В день премьеры она отпросилась пораньше с занятий.

– У вас свидание? Ах, мне бы оказаться на месте вашего кавалера. – Лукаво осведомился мистер Лерой. Несмотря на возраст, он был весьма симпатичен и бодр. Когда Летти впервые попала в его мастерскую, то была встречена такой фразой: «Мне осталось недолго, поэтому счастлив поделиться своими секретами!»

Летти хмыкнула про себя – скульптор был не таким уж и старым. И чем больше времени она проводила у него, тем больше убеждалось, что разговоры о близкой кончине не более чем кокетство. Мистер Лерой был крепок как дуб.

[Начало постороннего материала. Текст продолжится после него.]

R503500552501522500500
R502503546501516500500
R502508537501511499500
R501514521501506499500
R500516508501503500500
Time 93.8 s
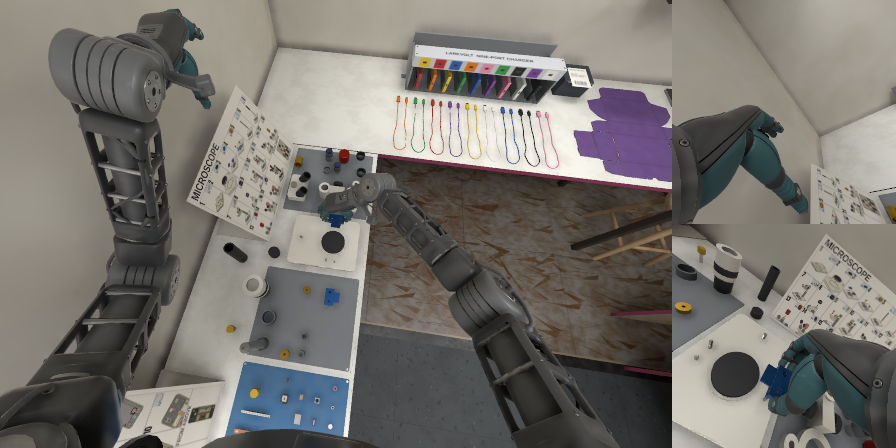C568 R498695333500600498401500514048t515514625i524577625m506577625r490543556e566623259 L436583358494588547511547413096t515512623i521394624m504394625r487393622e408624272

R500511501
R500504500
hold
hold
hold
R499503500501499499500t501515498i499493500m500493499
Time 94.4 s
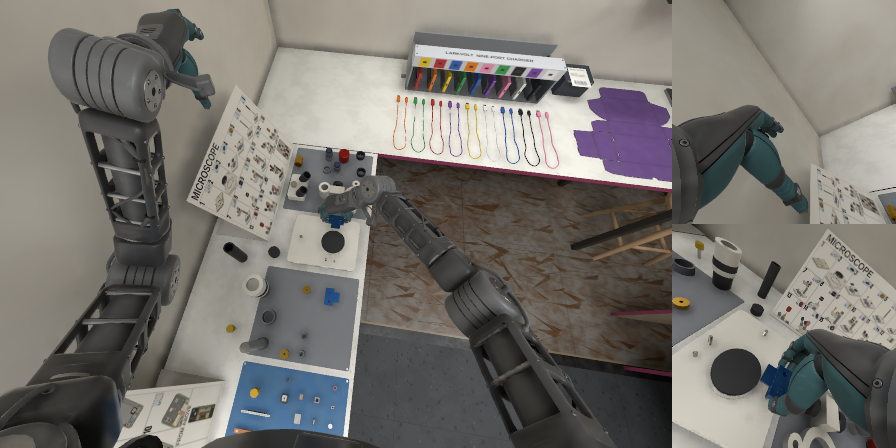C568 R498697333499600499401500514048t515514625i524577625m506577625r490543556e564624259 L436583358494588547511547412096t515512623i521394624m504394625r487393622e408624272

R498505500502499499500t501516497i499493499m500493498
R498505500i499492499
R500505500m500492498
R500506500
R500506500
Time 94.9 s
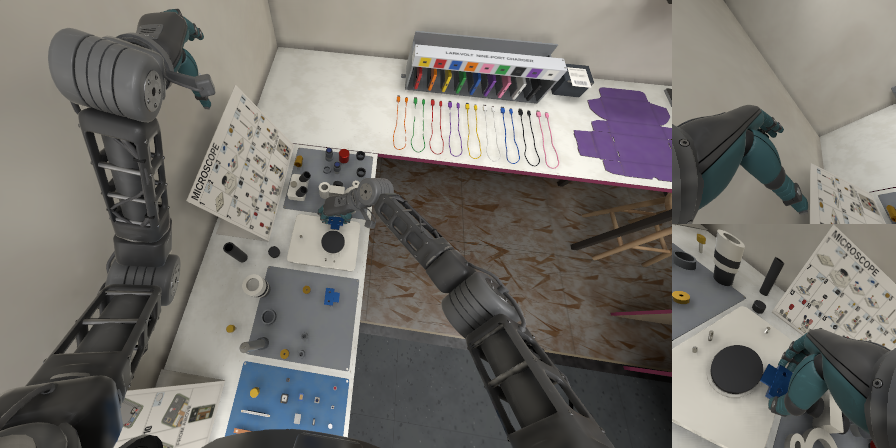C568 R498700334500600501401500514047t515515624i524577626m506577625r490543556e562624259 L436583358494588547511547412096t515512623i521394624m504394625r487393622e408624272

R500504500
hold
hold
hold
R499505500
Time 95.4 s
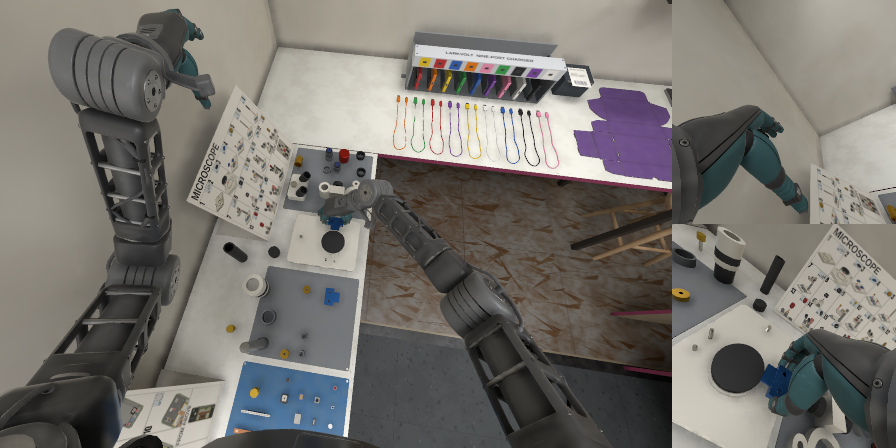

– Мистер Лерой, прошу вас так не говорить. Вы настолько энергичны, что и мысли печальной не стоит допускать, – привычно ответила Летти и добавила: – У меня не свидание, у меня – театр. Премьера. Представляете, мой друг, очень известный актер, будет играть роль Треплева в пьесе Чехова.

– О, Чехова здесь любят ставить, – покачал головой скульптор и отпустил ее домой.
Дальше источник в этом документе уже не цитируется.